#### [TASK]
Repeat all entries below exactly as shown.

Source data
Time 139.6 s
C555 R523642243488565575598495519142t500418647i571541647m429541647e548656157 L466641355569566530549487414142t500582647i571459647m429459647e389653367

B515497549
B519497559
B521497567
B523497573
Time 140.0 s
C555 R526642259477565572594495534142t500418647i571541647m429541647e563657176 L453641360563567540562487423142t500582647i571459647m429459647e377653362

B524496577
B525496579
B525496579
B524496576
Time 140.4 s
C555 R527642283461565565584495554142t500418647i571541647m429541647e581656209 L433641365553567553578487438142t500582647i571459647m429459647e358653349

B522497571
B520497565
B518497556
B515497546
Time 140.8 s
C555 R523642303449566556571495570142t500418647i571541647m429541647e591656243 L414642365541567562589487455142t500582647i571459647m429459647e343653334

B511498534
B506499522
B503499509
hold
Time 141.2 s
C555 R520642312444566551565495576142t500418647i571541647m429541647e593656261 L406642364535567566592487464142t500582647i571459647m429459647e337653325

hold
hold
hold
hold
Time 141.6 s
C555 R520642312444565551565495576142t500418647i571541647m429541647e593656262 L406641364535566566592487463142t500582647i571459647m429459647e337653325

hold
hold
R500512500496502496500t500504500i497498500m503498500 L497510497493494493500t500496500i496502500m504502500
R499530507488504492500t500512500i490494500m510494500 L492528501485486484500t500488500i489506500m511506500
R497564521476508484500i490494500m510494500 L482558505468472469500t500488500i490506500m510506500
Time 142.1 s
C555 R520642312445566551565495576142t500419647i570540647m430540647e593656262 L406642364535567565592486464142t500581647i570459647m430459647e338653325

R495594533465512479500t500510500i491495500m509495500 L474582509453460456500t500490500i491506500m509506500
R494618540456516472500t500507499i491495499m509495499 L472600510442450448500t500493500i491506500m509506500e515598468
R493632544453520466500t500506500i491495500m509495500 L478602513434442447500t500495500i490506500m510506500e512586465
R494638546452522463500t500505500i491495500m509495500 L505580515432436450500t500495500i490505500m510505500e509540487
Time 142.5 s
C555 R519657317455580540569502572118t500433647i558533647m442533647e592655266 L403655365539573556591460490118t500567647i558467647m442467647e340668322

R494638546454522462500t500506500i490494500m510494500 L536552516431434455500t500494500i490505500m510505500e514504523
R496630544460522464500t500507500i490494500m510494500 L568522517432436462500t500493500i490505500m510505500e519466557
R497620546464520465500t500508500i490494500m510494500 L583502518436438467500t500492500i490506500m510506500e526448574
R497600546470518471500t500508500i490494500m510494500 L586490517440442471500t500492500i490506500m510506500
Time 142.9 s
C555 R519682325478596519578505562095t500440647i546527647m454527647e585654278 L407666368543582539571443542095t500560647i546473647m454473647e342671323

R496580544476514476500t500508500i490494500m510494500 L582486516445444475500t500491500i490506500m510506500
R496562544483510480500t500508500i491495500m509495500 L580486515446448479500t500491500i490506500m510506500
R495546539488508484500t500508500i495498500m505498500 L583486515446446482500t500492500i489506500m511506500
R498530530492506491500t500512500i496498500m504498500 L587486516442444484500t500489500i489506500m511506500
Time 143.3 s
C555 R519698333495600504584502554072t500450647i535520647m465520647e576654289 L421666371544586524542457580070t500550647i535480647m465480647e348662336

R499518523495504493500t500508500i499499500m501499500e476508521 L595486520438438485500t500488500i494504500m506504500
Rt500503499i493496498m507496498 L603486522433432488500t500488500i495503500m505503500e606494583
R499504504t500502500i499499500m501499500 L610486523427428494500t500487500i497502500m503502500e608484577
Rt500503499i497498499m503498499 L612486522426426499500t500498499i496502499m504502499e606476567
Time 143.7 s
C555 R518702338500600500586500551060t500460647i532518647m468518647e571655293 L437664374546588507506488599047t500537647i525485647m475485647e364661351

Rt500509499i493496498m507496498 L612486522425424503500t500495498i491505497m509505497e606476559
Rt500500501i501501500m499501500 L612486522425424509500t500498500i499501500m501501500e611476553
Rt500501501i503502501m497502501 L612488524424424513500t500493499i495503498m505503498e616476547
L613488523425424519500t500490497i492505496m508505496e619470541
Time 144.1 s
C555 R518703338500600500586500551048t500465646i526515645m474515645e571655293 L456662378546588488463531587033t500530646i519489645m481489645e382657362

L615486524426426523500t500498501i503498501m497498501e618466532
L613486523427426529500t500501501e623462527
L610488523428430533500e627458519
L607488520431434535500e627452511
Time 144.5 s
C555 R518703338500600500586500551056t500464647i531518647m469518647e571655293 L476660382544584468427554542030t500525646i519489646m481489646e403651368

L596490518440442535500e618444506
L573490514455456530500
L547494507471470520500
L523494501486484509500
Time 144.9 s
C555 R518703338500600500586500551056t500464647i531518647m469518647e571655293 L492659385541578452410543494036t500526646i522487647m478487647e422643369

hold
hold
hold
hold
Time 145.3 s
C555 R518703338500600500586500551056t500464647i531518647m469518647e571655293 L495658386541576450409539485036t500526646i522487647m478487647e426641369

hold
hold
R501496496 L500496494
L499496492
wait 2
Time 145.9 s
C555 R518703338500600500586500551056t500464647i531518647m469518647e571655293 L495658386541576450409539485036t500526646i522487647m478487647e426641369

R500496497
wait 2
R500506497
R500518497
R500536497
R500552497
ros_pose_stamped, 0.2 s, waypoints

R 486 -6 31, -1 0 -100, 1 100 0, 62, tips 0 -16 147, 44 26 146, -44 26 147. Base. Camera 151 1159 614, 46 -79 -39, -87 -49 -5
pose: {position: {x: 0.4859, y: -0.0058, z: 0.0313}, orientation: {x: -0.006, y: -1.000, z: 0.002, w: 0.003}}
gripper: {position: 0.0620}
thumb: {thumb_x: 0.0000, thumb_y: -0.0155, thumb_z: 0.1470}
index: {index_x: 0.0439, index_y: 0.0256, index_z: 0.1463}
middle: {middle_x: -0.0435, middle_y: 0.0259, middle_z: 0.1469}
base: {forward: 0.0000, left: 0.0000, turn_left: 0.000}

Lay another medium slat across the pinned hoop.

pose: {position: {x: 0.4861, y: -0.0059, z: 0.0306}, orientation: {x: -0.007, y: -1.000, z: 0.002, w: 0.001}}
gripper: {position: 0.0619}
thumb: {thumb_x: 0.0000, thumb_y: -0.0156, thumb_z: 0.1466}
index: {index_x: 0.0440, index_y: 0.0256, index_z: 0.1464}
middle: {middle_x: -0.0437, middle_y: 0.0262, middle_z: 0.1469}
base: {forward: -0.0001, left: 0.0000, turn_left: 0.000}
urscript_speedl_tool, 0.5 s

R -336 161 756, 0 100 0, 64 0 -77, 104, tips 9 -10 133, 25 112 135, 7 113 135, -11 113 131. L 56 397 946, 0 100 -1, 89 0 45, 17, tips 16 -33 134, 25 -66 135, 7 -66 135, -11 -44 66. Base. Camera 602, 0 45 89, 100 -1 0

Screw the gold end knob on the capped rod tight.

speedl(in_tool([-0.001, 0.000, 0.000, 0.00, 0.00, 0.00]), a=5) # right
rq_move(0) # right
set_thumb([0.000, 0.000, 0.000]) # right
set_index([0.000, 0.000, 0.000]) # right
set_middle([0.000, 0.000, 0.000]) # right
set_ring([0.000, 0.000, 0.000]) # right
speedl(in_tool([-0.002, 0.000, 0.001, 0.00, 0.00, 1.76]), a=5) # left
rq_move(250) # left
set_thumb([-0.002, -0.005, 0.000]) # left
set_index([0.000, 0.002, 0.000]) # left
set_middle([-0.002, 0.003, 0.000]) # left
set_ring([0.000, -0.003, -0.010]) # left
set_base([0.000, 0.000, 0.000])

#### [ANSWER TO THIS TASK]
Time 139.6 s
C555 R523642243488565575598495519142t500418647i571541647m429541647e548656157 L466641355569566530549487414142t500582647i571459647m429459647e389653367

B515497549
B519497559
B521497567
B523497573
Time 140.0 s
C555 R526642259477565572594495534142t500418647i571541647m429541647e563657176 L453641360563567540562487423142t500582647i571459647m429459647e377653362

B524496577
B525496579
B525496579
B524496576
Time 140.4 s
C555 R527642283461565565584495554142t500418647i571541647m429541647e581656209 L433641365553567553578487438142t500582647i571459647m429459647e358653349

B522497571
B520497565
B518497556
B515497546
Time 140.8 s
C555 R523642303449566556571495570142t500418647i571541647m429541647e591656243 L414642365541567562589487455142t500582647i571459647m429459647e343653334

B511498534
B506499522
B503499509
hold
Time 141.2 s
C555 R520642312444566551565495576142t500418647i571541647m429541647e593656261 L406642364535567566592487464142t500582647i571459647m429459647e337653325

hold
hold
hold
hold
Time 141.6 s
C555 R520642312444565551565495576142t500418647i571541647m429541647e593656262 L406641364535566566592487463142t500582647i571459647m429459647e337653325

hold
hold
R500512500496502496500t500504500i497498500m503498500 L497510497493494493500t500496500i496502500m504502500
R499530507488504492500t500512500i490494500m510494500 L492528501485486484500t500488500i489506500m511506500
R497564521476508484500i490494500m510494500 L482558505468472469500t500488500i490506500m510506500
Time 142.1 s
C555 R520642312445566551565495576142t500419647i570540647m430540647e593656262 L406642364535567565592486464142t500581647i570459647m430459647e338653325

R495594533465512479500t500510500i491495500m509495500 L474582509453460456500t500490500i491506500m509506500
R494618540456516472500t500507499i491495499m509495499 L472600510442450448500t500493500i491506500m509506500e515598468
R493632544453520466500t500506500i491495500m509495500 L478602513434442447500t500495500i490506500m510506500e512586465
R494638546452522463500t500505500i491495500m509495500 L505580515432436450500t500495500i490505500m510505500e509540487
Time 142.5 s
C555 R519657317455580540569502572118t500433647i558533647m442533647e592655266 L403655365539573556591460490118t500567647i558467647m442467647e340668322

R494638546454522462500t500506500i490494500m510494500 L536552516431434455500t500494500i490505500m510505500e514504523
R496630544460522464500t500507500i490494500m510494500 L568522517432436462500t500493500i490505500m510505500e519466557
R497620546464520465500t500508500i490494500m510494500 L583502518436438467500t500492500i490506500m510506500e526448574
R497600546470518471500t500508500i490494500m510494500 L586490517440442471500t500492500i490506500m510506500
Time 142.9 s
C555 R519682325478596519578505562095t500440647i546527647m454527647e585654278 L407666368543582539571443542095t500560647i546473647m454473647e342671323

R496580544476514476500t500508500i490494500m510494500 L582486516445444475500t500491500i490506500m510506500
R496562544483510480500t500508500i491495500m509495500 L580486515446448479500t500491500i490506500m510506500
R495546539488508484500t500508500i495498500m505498500 L583486515446446482500t500492500i489506500m511506500
R498530530492506491500t500512500i496498500m504498500 L587486516442444484500t500489500i489506500m511506500
Time 143.3 s
C555 R519698333495600504584502554072t500450647i535520647m465520647e576654289 L421666371544586524542457580070t500550647i535480647m465480647e348662336

R499518523495504493500t500508500i499499500m501499500e476508521 L595486520438438485500t500488500i494504500m506504500
Rt500503499i493496498m507496498 L603486522433432488500t500488500i495503500m505503500e606494583
R499504504t500502500i499499500m501499500 L610486523427428494500t500487500i497502500m503502500e608484577
Rt500503499i497498499m503498499 L612486522426426499500t500498499i496502499m504502499e606476567
Time 143.7 s
C555 R518702338500600500586500551060t500460647i532518647m468518647e571655293 L437664374546588507506488599047t500537647i525485647m475485647e364661351

Rt500509499i493496498m507496498 L612486522425424503500t500495498i491505497m509505497e606476559
Rt500500501i501501500m499501500 L612486522425424509500t500498500i499501500m501501500e611476553
Rt500501501i503502501m497502501 L612488524424424513500t500493499i495503498m505503498e616476547
L613488523425424519500t500490497i492505496m508505496e619470541
Time 144.1 s
C555 R518703338500600500586500551048t500465646i526515645m474515645e571655293 L456662378546588488463531587033t500530646i519489645m481489645e382657362

L615486524426426523500t500498501i503498501m497498501e618466532
L613486523427426529500t500501501e623462527
L610488523428430533500e627458519
L607488520431434535500e627452511
Time 144.5 s
C555 R518703338500600500586500551056t500464647i531518647m469518647e571655293 L476660382544584468427554542030t500525646i519489646m481489646e403651368

L596490518440442535500e618444506
L573490514455456530500
L547494507471470520500
L523494501486484509500
Time 144.9 s
C555 R518703338500600500586500551056t500464647i531518647m469518647e571655293 L492659385541578452410543494036t500526646i522487647m478487647e422643369

hold
hold
hold
hold
Time 145.3 s
C555 R518703338500600500586500551056t500464647i531518647m469518647e571655293 L495658386541576450409539485036t500526646i522487647m478487647e426641369

hold
hold
R501496496 L500496494
L499496492
wait 2
Time 145.9 s
C555 R518703338500600500586500551056t500464647i531518647m469518647e571655293 L495658386541576450409539485036t500526646i522487647m478487647e426641369

R500496497
wait 2
R500506497
R500518497
R500536497
R500552497
ros_pose_stamped, 0.2 s, waypoints

R 486 -6 31, -1 0 -100, 1 100 0, 62, tips 0 -16 147, 44 26 146, -44 26 147. Base. Camera 151 1159 614, 46 -79 -39, -87 -49 -5
pose: {position: {x: 0.4859, y: -0.0058, z: 0.0313}, orientation: {x: -0.006, y: -1.000, z: 0.002, w: 0.003}}
gripper: {position: 0.0620}
thumb: {thumb_x: 0.0000, thumb_y: -0.0155, thumb_z: 0.1470}
index: {index_x: 0.0439, index_y: 0.0256, index_z: 0.1463}
middle: {middle_x: -0.0435, middle_y: 0.0259, middle_z: 0.1469}
base: {forward: 0.0000, left: 0.0000, turn_left: 0.000}

Lay another medium slat across the pinned hoop.

pose: {position: {x: 0.4861, y: -0.0059, z: 0.0306}, orientation: {x: -0.007, y: -1.000, z: 0.002, w: 0.001}}
gripper: {position: 0.0619}
thumb: {thumb_x: 0.0000, thumb_y: -0.0156, thumb_z: 0.1466}
index: {index_x: 0.0440, index_y: 0.0256, index_z: 0.1464}
middle: {middle_x: -0.0437, middle_y: 0.0262, middle_z: 0.1469}
base: {forward: -0.0001, left: 0.0000, turn_left: 0.000}
urscript_speedl_tool, 0.5 s

R -336 161 756, 0 100 0, 64 0 -77, 104, tips 9 -10 133, 25 112 135, 7 113 135, -11 113 131. L 56 397 946, 0 100 -1, 89 0 45, 17, tips 16 -33 134, 25 -66 135, 7 -66 135, -11 -44 66. Base. Camera 602, 0 45 89, 100 -1 0

Screw the gold end knob on the capped rod tight.

speedl(in_tool([-0.001, 0.000, 0.000, 0.00, 0.00, 0.00]), a=5) # right
rq_move(0) # right
set_thumb([0.000, 0.000, 0.000]) # right
set_index([0.000, 0.000, 0.000]) # right
set_middle([0.000, 0.000, 0.000]) # right
set_ring([0.000, 0.000, 0.000]) # right
speedl(in_tool([-0.002, 0.000, 0.001, 0.00, 0.00, 1.76]), a=5) # left
rq_move(250) # left
set_thumb([-0.002, -0.005, 0.000]) # left
set_index([0.000, 0.002, 0.000]) # left
set_middle([-0.002, 0.003, 0.000]) # left
set_ring([0.000, -0.003, -0.010]) # left
set_base([0.000, 0.000, 0.000])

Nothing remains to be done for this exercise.